What does "serve traffic continuously" means? I'm asking because my WAR will not serve traffic continuously but it will need to "stay up" all the time because of caching.
Also, for flexible, I saw the following pricing:
vCPU per core hour $0.0526
Memory per GB hour $0.0071
Persistent disk per GB per month $0.0400
Does the above means I should multiply each with *24*31 (month of uptime) in order to understand how much I'm going to pay?
For example:
2CPU = 0.0526 * 2 (cpus) * 24 (hours) * 31 (days in a month) = $78
2GB = 0.0071 * 2 (gb) * 24 (hours) * 31 (days in a month) = $10
1GB(disk) = 0.04 * 1 (month) = $0.04
A general question: Does Google cloud also serves a VPS-like computer where the user (me) can install what he wants? If so, where can I read about it?

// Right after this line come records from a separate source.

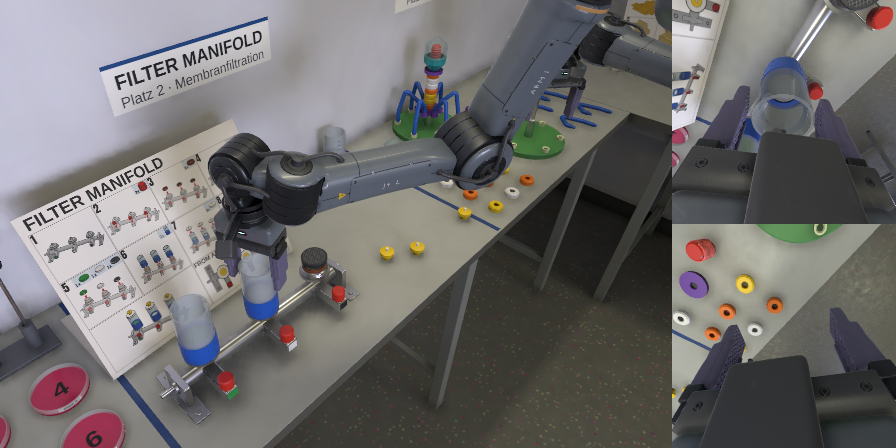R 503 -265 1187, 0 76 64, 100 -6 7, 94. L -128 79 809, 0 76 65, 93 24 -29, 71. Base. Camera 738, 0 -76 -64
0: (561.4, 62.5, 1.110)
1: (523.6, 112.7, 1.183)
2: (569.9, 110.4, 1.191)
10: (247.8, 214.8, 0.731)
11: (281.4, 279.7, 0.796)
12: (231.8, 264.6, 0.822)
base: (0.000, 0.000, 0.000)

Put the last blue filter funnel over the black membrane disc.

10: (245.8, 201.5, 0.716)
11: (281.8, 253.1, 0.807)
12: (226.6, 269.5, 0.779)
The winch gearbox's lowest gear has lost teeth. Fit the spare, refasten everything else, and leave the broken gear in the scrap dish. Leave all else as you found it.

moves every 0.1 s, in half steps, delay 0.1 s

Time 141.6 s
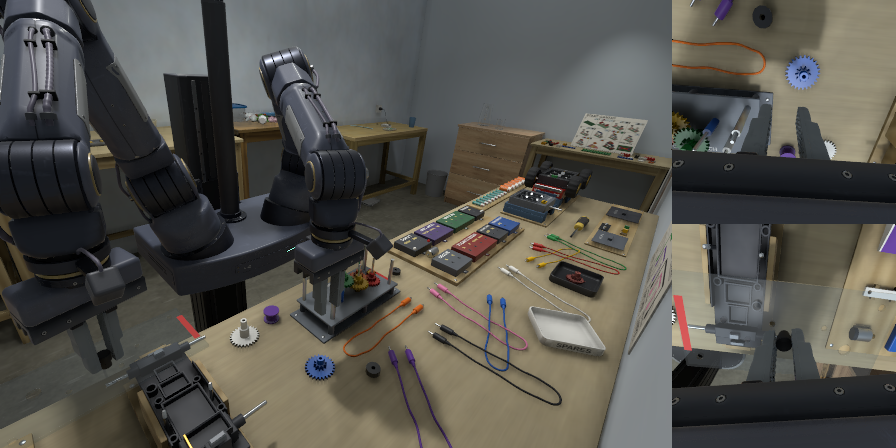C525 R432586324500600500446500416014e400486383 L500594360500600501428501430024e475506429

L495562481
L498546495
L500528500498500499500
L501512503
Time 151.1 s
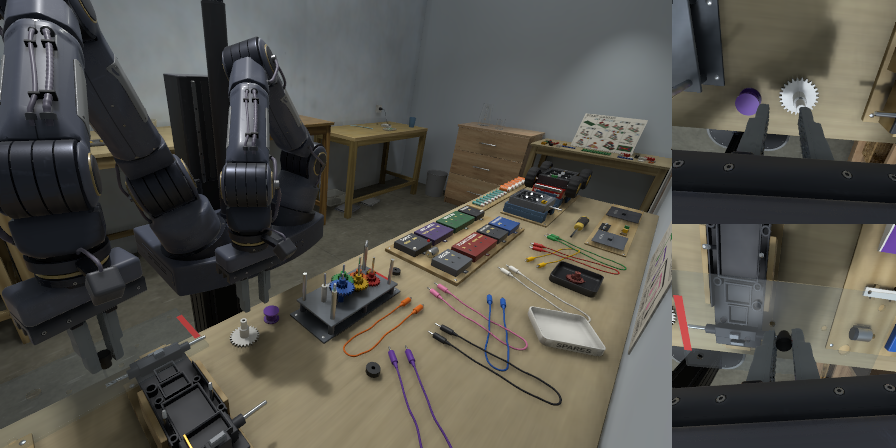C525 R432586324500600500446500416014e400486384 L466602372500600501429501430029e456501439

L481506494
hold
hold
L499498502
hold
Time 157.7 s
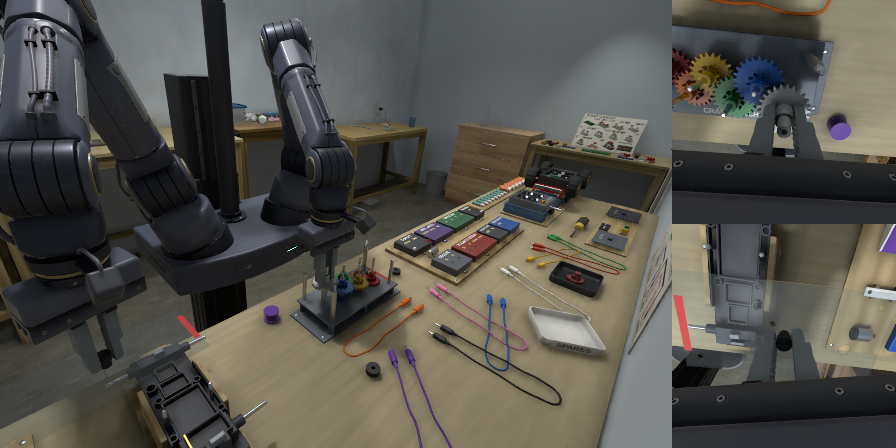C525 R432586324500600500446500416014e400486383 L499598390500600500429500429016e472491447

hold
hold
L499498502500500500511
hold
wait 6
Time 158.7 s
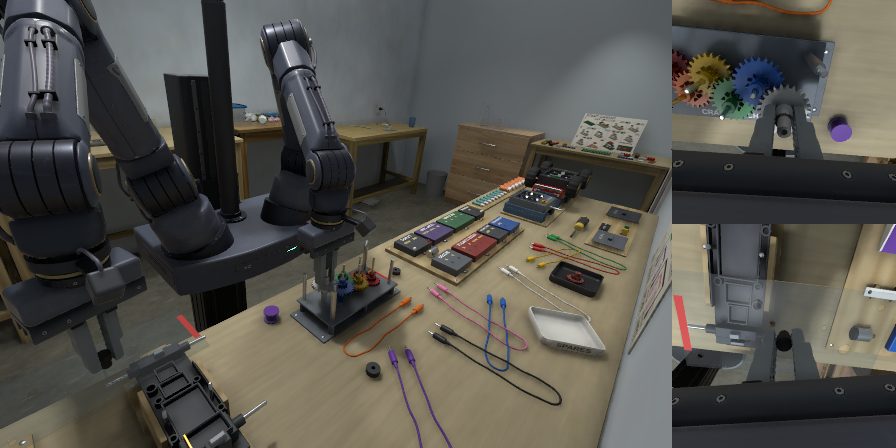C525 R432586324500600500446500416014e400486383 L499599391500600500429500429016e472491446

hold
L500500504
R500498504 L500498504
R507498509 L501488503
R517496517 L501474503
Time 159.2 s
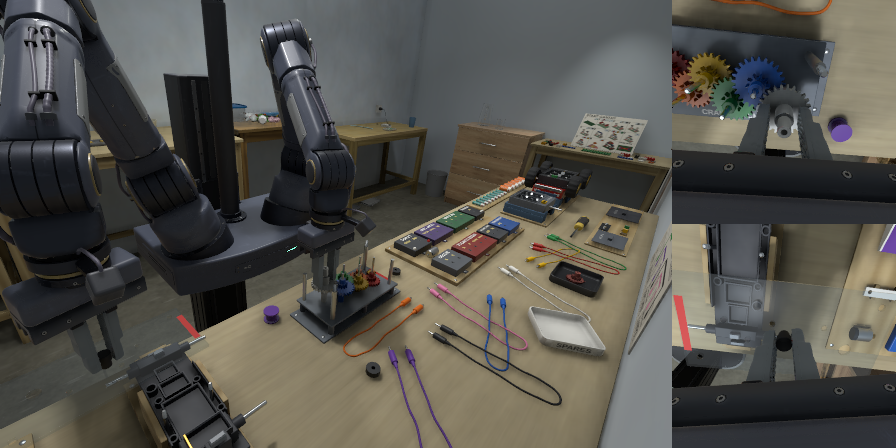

Only you can do your capacity planning. Make a rough, order of magnitude guess for the resource consumption expected. Estimate based on observations of this app in use. Set a spending limit on the project to be sure going over budget is not a surprisingly large bill.
For standard environment the scaling unit is a container, for flexible environment the scaling unit is a VM instance. Just as it says, flexible has at least one (billable) instance running all the time, because it takes too long to auto scale from zero. Your capacity planning process helps determine which of these is appropriate and how many you need.
GCP App Engine is a managed service that assumes you do not want a shell. While you can get a shell on a flexible environment instance, you also can abandon App Engine and run your own environment on unmanaged Google Compute Engine instances.